The safety interventions designed to make AI helpful and harmless?
They might only work in English.
Not “work best” in English. Only work in English. According to a comprehensive analysis of nearly 300 safety publications from 2020-2024, the entire field of LLM safety research has been built on an English-centric foundation - and the cracks are showing.
The Language Gap
Zheng-Xin Yong and colleagues at Brown University and Cohere reviewed every LLM safety paper published at major NLP venues over five years. What they found is damning.
English-only safety publications grew from 5 papers in 2020 to 83 in 2024. Meanwhile, Mandarin Chinese - spoken by over a billion people - received about ten times less research attention than English. Every single public safety evaluation dataset includes English. Only two include any other language at all.
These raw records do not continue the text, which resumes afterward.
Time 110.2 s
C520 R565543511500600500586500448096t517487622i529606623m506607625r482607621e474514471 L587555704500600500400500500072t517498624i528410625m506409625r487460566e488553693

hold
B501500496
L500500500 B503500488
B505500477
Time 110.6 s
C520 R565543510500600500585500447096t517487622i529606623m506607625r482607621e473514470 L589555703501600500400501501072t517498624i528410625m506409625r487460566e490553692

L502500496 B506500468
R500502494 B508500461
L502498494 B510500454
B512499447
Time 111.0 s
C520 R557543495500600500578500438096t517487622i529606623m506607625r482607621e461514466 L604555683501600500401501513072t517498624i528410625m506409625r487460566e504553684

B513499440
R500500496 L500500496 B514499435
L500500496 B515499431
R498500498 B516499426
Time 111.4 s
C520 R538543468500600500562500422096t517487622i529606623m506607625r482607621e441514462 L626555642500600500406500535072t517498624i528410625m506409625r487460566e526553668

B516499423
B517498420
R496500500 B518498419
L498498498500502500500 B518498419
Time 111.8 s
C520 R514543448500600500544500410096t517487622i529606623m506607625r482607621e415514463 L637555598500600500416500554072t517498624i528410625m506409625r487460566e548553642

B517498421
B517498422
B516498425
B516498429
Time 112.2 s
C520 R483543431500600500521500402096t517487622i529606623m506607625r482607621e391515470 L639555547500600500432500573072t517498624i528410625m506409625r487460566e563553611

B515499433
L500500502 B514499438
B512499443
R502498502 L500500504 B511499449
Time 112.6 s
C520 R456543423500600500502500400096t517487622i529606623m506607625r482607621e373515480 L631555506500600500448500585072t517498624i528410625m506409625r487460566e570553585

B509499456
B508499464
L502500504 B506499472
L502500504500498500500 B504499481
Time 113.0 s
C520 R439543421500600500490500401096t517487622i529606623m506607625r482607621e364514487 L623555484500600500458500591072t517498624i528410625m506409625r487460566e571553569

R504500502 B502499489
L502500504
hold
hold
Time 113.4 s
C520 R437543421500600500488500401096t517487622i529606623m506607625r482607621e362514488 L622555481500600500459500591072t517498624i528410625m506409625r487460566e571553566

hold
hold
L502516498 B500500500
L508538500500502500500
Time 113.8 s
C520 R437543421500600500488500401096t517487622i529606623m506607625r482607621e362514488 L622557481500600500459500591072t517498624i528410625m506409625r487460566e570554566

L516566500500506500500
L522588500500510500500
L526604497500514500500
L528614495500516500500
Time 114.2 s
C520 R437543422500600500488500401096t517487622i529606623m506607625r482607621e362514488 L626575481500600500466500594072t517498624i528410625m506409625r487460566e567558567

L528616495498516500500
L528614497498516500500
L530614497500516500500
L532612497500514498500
But here’s the part that should worry you: 50.6% of English-only papers didn’t even bother to mention that they were studying English. The language was so assumed, so default, that researchers didn’t think to document it.
The Performance Collapse
Raw numbers tell one story. Model performance tells a worse one.
The researchers compiled safety benchmarks across languages. Vicuna achieved an average harmlessness score of 69.32 - reasonable, if unimpressive. But its worst-case performance? 18.4. In Bengali.
ChatGPT’s average harmlessness was 85.56. Solid. Its worst case? 62.6. Also Bengali.
“Strong average performance,” the researchers write, “does not necessarily reflect robustness.” Averaging obscures catastrophic failures. And those failures cluster in exactly the languages where the most people live and the least research happens.
Why Safety Doesn’t Transfer
A separate study by Shen et al. dug into why this happens. Their finding: the bottleneck is pretraining, not alignment.
Fine-tuning models on high-resource languages improves safety alignment. The same techniques applied to lower-resource languages show “minimal improvement.” The safety doesn’t transfer because the underlying model representations were never linguistically balanced in the first place.
Models generate unsafe responses more frequently when malicious prompts come in lower-resource languages. They also generate more irrelevant responses - they’re not just less safe, they’re less competent. The model learned English first, learned safety in English, and treats everything else as a dialect of English that doesn’t quite work.
The Jailbreak Geography
The multilingual safety survey documents specific attack vectors that exploit this gap:
Code-switching - alternating between languages within a single prompt - jailbreaks multilingual safety guardrails. The model’s safety training expects monolingual inputs. Mixed-language prompts fall through the cracks.
Arabizi - Arabic written in Latin characters - successfully bypasses safety filters that catch standard Arabic script. The model recognizes “dangerous Arabic” but not “dangerous Arabic transliterated into English letters.”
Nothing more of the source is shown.